I have a table with 18,310,298 records right now. 我现在有一张18,310,298条记录的表格。

And next query 和下一个查询

SELECT COUNT(obj_id) AS cnt
FROM
`common`.`logs`
WHERE 
`event` = '11' AND
`obj_type` = '2' AND
`region` = 'us' AND 
DATE(`date`) = DATE('20120213010502');

With next structure 有了下一个结构

CREATE TABLE `logs` (
  `log_id` int(11) NOT NULL AUTO_INCREMENT,
  `event` tinyint(4) NOT NULL,
  `obj_type` tinyint(1) NOT NULL DEFAULT '0',
  `obj_id` int(11) unsigned NOT NULL DEFAULT '0',
  `region` varchar(3) NOT NULL DEFAULT '',
  `date` datetime NOT NULL DEFAULT '0000-00-00 00:00:00',
  PRIMARY KEY (`log_id`),
  KEY `event` (`event`),
  KEY `obj_type` (`obj_type`),
  KEY `region` (`region`),
  KEY `for_stat` (`event`,`obj_type`,`obj_id`,`region`,`date`)
) ENGINE=InnoDB AUTO_INCREMENT=83126347 DEFAULT CHARSET=utf8 COMMENT='Logs table' |

and MySQL explain show the next 和MySQL解释显示下一个

+----+-------------+-------+------+--------------------------------+----------+---------+-------------+--------+----------+--------------------------+
| id | select_type | table | type | possible_keys                  | key      | key_len | ref         | rows   | filtered | Extra                    |
+----+-------------+-------+------+--------------------------------+----------+---------+-------------+--------+----------+--------------------------+
|  1 | SIMPLE      | logs  | ref  | event,obj_type,region,for_stat | for_stat | 2       | const,const | 837216 |   100.00 | Using where; Using index |
+----+-------------+-------+------+--------------------------------+----------+---------+-------------+--------+----------+--------------------------+
1 row in set, 1 warning (0.00 sec)

Running such query in daily peak usage time take about 5 seconds. 在每日高峰使用时间运行此类查询大约需要5秒钟。

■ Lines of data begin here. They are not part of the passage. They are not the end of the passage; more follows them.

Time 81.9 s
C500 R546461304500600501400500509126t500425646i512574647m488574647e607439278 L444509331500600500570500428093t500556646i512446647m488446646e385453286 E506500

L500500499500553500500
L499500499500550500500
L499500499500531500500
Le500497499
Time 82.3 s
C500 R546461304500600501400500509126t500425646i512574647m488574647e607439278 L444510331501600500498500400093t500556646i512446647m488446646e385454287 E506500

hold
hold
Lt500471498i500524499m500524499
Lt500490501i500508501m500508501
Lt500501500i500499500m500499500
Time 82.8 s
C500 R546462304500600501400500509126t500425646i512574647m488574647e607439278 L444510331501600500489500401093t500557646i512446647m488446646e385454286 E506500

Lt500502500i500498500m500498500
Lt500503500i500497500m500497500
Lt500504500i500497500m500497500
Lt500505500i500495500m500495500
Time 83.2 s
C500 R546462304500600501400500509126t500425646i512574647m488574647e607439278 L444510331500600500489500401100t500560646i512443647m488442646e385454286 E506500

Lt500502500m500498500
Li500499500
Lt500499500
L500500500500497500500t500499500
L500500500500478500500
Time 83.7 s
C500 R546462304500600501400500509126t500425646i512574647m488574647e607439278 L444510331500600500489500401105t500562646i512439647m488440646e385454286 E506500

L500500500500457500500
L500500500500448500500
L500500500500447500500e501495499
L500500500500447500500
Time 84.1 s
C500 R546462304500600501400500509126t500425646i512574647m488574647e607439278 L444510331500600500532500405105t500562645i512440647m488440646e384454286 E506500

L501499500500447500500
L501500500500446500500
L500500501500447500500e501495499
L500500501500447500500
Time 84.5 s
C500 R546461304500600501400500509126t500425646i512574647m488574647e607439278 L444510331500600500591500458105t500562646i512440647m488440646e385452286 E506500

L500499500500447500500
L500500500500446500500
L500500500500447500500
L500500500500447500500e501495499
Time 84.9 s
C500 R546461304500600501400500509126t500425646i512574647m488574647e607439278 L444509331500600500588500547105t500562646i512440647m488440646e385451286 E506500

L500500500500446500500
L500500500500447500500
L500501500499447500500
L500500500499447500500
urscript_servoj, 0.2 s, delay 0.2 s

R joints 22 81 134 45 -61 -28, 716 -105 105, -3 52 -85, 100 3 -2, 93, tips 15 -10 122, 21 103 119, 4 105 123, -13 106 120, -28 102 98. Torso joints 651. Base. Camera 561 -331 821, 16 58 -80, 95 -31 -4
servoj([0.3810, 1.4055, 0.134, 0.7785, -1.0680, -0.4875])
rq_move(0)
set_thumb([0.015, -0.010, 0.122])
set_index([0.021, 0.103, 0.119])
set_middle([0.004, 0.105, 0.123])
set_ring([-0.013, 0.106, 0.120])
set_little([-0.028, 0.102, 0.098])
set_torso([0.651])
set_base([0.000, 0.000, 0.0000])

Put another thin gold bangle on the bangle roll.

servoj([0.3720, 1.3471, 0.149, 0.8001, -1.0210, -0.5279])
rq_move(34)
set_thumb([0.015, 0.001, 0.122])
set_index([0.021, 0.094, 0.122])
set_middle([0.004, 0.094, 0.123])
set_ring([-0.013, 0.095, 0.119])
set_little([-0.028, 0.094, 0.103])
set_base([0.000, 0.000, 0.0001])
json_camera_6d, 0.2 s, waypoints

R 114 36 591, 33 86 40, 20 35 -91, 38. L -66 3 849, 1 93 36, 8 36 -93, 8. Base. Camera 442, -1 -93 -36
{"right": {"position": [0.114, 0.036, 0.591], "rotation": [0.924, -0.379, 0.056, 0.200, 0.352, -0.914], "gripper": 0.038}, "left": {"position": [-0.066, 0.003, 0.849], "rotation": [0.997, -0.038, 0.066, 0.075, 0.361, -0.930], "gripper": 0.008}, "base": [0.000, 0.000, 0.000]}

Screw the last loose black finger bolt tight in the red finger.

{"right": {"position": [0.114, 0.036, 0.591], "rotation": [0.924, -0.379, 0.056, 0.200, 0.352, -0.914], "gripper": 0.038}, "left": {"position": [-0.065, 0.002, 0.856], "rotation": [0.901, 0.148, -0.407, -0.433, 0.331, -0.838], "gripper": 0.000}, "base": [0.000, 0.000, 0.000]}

What can I do to make it faster ? 我该怎么做才能让它更快?

UPDATED: Regarding all comments I modified INDEX and take off DATE function in WHERE clause 更新:关于所有注释我修改了INDEX并取消了WHERE子句中的DATE函数

+-------+------------+----------+--------------+-------------+-----------+-------------+----------+--------+------+------------+---------+
| Table | Non_unique | Key_name | Seq_in_index | Column_name | Collation | Cardinality | Sub_part | Packed | Null | Index_type | Comment |
+-------+------------+----------+--------------+-------------+-----------+-------------+----------+--------+------+------------+---------+
| logs  |          0 | PRIMARY  |            1 | log_id      | A         |    15379109 |     NULL | NULL   |      | BTREE      |         |
| logs  |          1 | event    |            1 | event       | A         |          14 |     NULL | NULL   |      | BTREE      |         |
| logs  |          1 | obj_type |            1 | obj_type    | A         |          14 |     NULL | NULL   |      | BTREE      |         |
| logs  |          1 | region   |            1 | region      | A         |          14 |     NULL | NULL   |      | BTREE      |         |
| logs  |          1 | for_stat |            1 | event       | A         |         157 |     NULL | NULL   |      | BTREE      |         |
| logs  |          1 | for_stat |            2 | obj_type    | A         |         157 |     NULL | NULL   |      | BTREE      |         |
| logs  |          1 | for_stat |            3 | region      | A         |         157 |     NULL | NULL   |      | BTREE      |         |
| logs  |          1 | for_stat |            4 | date        | A         |         157 |     NULL | NULL   |      | BTREE      |         |
+-------+------------+----------+--------------+-------------+-----------+-------------+----------+--------+------+------------+---------+


    mysql> explain extended SELECT COUNT(obj_id) as cnt 
    ->     FROM `common`.`logs` 
    ->     WHERE `event`= '11' AND 
    ->     `obj_type` = '2' AND 
    ->     `region`= 'est' AND 
    ->     date between '2012-11-25 00:00:00' and '2012-11-25 23:59:59';
+----+-------------+-------+-------+--------------------------------+----------+---------+------+------+----------+-------------+
| id | select_type | table | type  | possible_keys                  | key      | key_len | ref  | rows | filtered | Extra       |
+----+-------------+-------+-------+--------------------------------+----------+---------+------+------+----------+-------------+
|  1 | SIMPLE      | logs  | range | event,obj_type,region,for_stat | for_stat | 21      | NULL | 9674 |    75.01 | Using where |
+----+-------------+-------+-------+--------------------------------+----------+---------+------+------+----------+-------------+

It seems it's running faster. 它似乎运行得更快。 Thanks everyone. 感谢大家。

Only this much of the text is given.